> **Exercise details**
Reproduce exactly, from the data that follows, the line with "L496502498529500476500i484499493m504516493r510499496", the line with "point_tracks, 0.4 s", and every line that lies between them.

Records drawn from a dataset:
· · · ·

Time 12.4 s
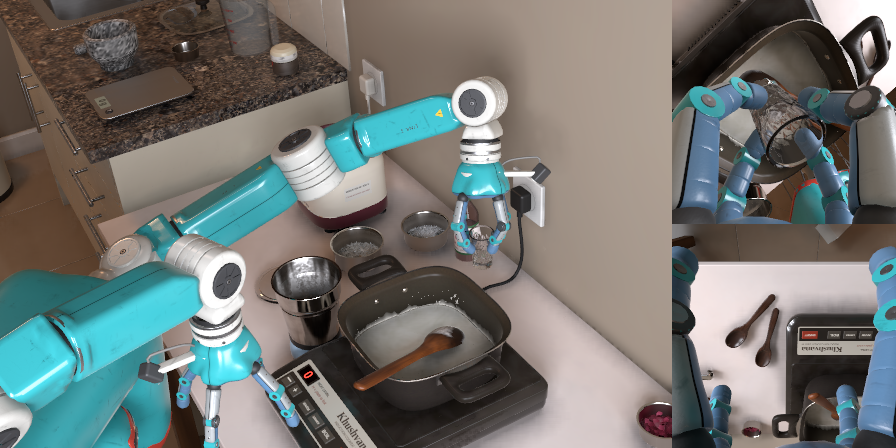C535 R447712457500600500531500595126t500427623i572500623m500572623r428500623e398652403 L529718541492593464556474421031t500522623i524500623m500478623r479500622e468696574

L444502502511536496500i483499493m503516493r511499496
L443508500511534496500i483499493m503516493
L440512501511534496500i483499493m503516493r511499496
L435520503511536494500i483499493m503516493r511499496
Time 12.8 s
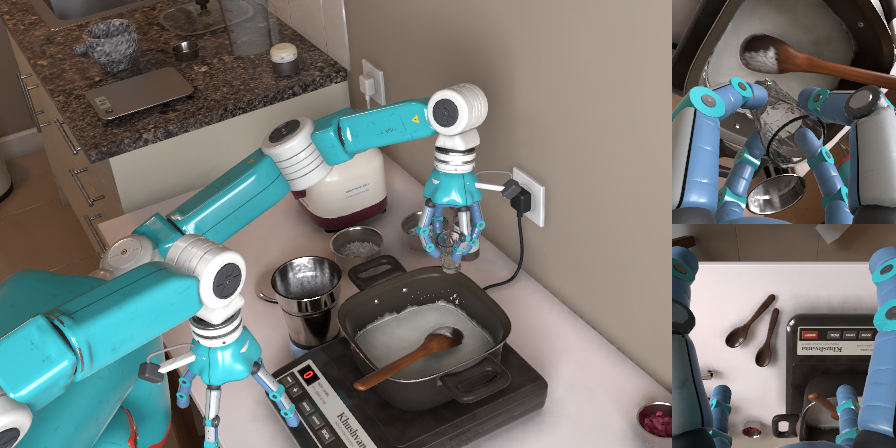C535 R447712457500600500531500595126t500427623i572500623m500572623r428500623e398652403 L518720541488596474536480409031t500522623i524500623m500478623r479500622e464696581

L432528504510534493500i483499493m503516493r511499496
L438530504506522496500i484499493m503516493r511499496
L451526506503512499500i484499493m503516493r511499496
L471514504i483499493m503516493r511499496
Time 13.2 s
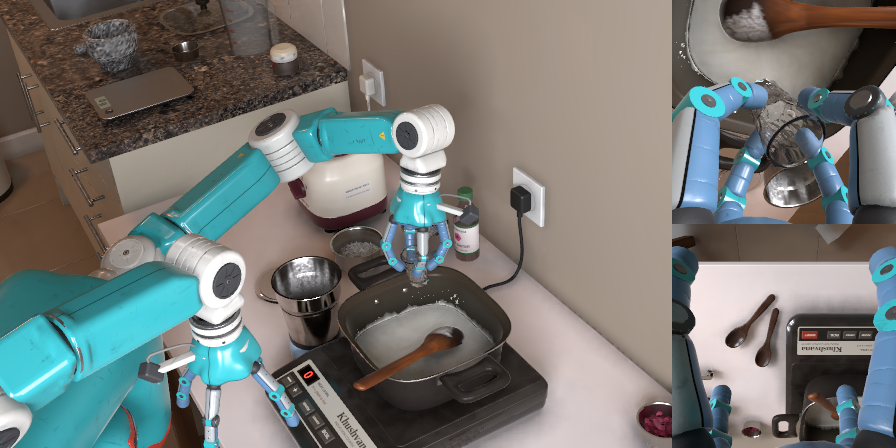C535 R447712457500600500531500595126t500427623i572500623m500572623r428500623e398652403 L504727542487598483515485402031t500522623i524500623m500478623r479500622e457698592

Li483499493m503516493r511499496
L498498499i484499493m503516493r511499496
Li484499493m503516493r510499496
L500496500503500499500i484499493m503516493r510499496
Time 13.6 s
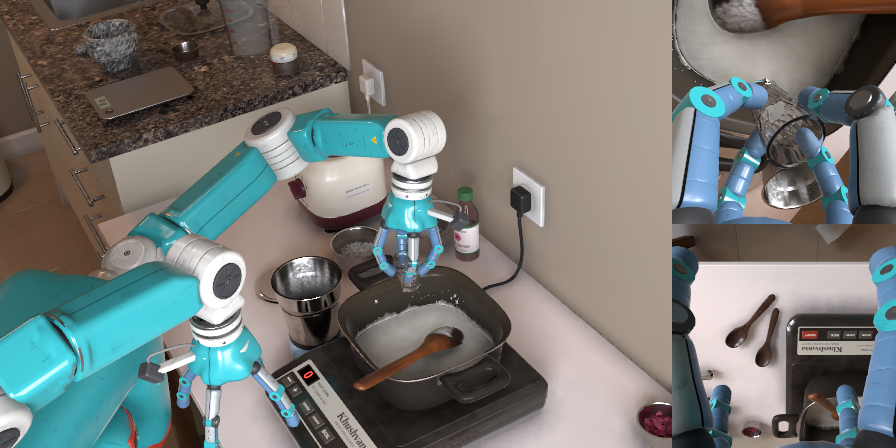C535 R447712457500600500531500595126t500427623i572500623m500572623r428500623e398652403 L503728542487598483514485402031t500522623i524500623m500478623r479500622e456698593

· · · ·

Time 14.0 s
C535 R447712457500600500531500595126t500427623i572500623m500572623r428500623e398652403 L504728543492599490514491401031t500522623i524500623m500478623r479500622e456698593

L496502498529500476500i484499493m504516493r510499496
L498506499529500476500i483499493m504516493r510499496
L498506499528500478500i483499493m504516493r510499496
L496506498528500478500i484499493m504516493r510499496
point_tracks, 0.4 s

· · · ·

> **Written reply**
L496502498529500476500i484499493m504516493r510499496
L498506499529500476500i483499493m504516493r510499496
L498506499528500478500i483499493m504516493r510499496
L496506498528500478500i484499493m504516493r510499496
point_tracks, 0.4 s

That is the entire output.